EX-SECRETáRIO NEGA CRIMES E RECLAMA DE DIVIDIR CELA COM FACçõES EM MT
24.10.2017

O ex-secretário de Estado de Segurança Pública (Sesp-MT), Rogers Jarbas, se queixou do período em que esteve preso no Centro de Custódia da Capital (CCC), pois, segundo ele, ficou ao lado de “gente do Primeiro Comando da Capital (PCC), do Comando Vermelho (CV)”. Ele ainda colocou que foi preso por algo que “não fez”.

A declaração foi dada durante seu depoimento no dia 4 de outubro de 2017 no âmbito de um inquérito da Polícia Judiciária Civil (PJC) sobre a atuação de uma organização criminosa que estaria por trás das interceptações telefônicas ilegais em Mato Grosso. Rogers é acusado de trabalhar para obstruir as investigações realizadas pela Polícia Civil.

“Não vejo como justo estar preso, me tirar da minha família, dos meus filhos, por uma mentira de um cara que nunca vi na minha vida, me colocar em uma unidade prisional que tem gente da Mercenários, tem gente que cometeu homicídio, traficante, gente do Primeiro Comando da Capital (PCC), do Comando Vermelho (CV), por algo que não fiz”, disse Jarbas.

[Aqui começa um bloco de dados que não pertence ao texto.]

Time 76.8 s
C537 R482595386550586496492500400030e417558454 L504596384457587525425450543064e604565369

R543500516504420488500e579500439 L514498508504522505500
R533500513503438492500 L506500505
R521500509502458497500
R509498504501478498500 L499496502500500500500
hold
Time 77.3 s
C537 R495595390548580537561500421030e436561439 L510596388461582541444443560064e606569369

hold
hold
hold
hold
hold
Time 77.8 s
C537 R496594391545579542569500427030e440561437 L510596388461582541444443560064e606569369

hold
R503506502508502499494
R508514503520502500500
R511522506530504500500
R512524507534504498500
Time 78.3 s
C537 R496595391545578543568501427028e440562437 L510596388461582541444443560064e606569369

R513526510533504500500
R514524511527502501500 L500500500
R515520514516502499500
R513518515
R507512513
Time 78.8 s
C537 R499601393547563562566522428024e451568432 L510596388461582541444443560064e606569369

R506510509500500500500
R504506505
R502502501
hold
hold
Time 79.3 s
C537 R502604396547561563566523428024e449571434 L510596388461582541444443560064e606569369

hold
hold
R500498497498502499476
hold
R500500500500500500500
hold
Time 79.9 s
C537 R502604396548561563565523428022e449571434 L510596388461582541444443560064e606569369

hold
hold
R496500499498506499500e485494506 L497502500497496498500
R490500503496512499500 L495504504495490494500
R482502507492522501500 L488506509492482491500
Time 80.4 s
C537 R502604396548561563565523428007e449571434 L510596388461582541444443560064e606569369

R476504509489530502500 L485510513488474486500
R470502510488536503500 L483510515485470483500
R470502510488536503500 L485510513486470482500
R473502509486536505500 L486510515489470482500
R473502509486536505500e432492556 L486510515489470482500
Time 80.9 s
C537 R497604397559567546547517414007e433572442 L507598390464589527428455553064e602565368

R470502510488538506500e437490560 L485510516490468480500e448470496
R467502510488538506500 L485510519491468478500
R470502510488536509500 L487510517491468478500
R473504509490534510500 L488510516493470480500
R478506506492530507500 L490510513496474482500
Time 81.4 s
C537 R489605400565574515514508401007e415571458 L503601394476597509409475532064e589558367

Na época do depoimento, o ex-secretário ainda estava detido no CCC. Posteriormente, foi encaminhado ao SOE (Serviços de Operações Especiais), sob alegação de que não poderia manter contato com o ex-secretário da Casa Civil, Paulo Taques, acusado pelos mesmos crimes. 

Jarbas foi um dos presos durante a deflagração da operação “Esdras”, da PJC, no dia 27 de setembro de 2017. Ele é acusado de obstrução a Justiça ao tentar realizar uma “investigação paralela” contra o promotor de justiça Mauro Zaque, que denunciou o caso dos grampos em outubro de 2015, quando ocupava a chefia da Sesp-MT. Ele também teria repassado inquéritos sigilosos ao ex-secretário da Casa Civil, Paulo Taques, extrapolando suas atribuições, uma vez que o pedido deveria ser analisado por autoridade competente, ou seja, o responsável pelo inquérito.

Em seu depoimento, ele também negou que tenha oferecido uma promoção ao tenente-coronel da PM, José Henrique Costa Soares, caso ele concordasse em “espionar” o desembargador do Tribunal de Justiça de Mato Grosso (TJ-MT), Orlando Perri, considerado a “pedra no sapato” da organização criminosa que estaria por trás dos grampos.

“Não comandava nada das investigações, não sei quem é Catarino nunca vi Catarino, nem sei quem é Soares, nunca vi, nem sabia que existia Soraes, não sabia nem que tinha sido trocado o escrivão do IPM. Eu não acompanhava, ficava distante, até mesmo para não me misturar com a questão, não queria me misturar, a secretaria não me dava nem tempo para querer saber, eu não queria, pelo contrário eu estava sendo investigado, jamais ia poder querer saber alguma coisa, jamais”, disse ele.